A.G. Murphy

Microgravity and Hypergravity Observations of Equiaxed Solidification of Al-Cu Alloys Using In Situ X-Radiography Recorded in Real-Time on Board a Parabolic Flight

During solidification of metallic alloys, thermosolutal natural convection plays a significant role in grain nucleation, subsequent growth and morphology, as well as the formation of casting defects. In this work, an Al-5wt%Ti-1wt%B inoculated Al-20wt%Cu alloy was solidified, near-isothermally, using a Bridgman-type gradient furnace, while being monitored in real-time via in-situ X-radiography as part of a parabolic flight microgravity campaign. Each parabola consisted of a transition through 24 seconds of hypergravity (1.8 g), followed by 22 seconds of microgravity, and a then a further 24 seconds of hypergravity. Solidification was controlled such that nucleation occurred coincident with the onset of microgravity. This allowed for the effects of microgravity on equiaxed nucleation and initial growth, followed by continuing solidification in hypergravity, to be observed, as well as the effect on the semi-coherent grain structure when transitioning between the two.

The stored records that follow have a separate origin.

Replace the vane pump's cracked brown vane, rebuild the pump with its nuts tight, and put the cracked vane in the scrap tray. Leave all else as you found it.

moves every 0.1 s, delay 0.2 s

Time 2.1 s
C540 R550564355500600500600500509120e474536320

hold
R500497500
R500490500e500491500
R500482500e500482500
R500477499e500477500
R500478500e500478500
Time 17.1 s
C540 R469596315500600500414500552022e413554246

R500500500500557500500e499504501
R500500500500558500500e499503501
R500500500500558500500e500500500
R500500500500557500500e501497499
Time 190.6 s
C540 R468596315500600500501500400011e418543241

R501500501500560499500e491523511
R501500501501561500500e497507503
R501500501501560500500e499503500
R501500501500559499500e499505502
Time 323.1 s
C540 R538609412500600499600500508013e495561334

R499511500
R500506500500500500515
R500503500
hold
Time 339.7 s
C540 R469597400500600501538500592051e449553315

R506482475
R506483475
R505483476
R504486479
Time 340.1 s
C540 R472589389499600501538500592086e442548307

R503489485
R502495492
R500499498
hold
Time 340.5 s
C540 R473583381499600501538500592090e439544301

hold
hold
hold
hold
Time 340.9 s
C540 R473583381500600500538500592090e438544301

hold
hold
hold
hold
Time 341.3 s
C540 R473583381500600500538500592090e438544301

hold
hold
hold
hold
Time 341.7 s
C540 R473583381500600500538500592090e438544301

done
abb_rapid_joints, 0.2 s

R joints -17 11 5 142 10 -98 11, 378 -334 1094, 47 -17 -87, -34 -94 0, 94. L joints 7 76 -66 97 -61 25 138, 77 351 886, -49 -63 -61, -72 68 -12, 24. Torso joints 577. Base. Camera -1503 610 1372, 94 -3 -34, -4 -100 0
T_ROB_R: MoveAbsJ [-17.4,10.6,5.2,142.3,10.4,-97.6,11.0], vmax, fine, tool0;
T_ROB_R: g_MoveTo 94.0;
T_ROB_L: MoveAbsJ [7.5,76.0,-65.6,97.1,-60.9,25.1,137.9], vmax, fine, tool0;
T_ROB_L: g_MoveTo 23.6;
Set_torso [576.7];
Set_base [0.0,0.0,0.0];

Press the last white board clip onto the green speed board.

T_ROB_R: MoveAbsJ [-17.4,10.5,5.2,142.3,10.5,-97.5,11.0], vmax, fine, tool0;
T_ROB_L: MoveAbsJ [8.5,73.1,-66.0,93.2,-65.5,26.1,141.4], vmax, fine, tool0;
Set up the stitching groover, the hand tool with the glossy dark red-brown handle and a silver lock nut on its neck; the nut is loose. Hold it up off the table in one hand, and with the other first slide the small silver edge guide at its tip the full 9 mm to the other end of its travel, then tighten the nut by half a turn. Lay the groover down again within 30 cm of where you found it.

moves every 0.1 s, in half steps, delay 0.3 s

In situ X-ray observations of gas porosity interactions with dendritic microstructures during solidification of Al-based alloys

In situ X-radiography solidification experiments were performed on Al-based alloys, using both synchrotron and laboratory-based X-ray sources, in conjunction with a gradient furnace and a newly developed isothermal furnace, respectively. The effect of gas porosity nucleation and growth within the semi-solid mush during both columnar and equiaxed solidification was thereby observed. In all experimental cases examined, gas porosity was observed to nucleate and grow within the field-of-view (FOV) causing various levels of distortion to the semi-solid mush, and thereafter disappearing from the sample leaving no permanent voids within the solidified microstructure. During columnar growth, a single bubble caused severe remelting and destruction of primary trunks leading to secondary fragmentation and evidence of blocking of the columnar front. Equiaxed solidification was performed under microgravity-like conditions with restricted grain motion in the FOV. The degree to which the nucleated gas bubbles affected the surrounding grain structure increased with increasing solid fraction. However, bubble sphericity remained unaffected by apparent solid fraction or grain coherency.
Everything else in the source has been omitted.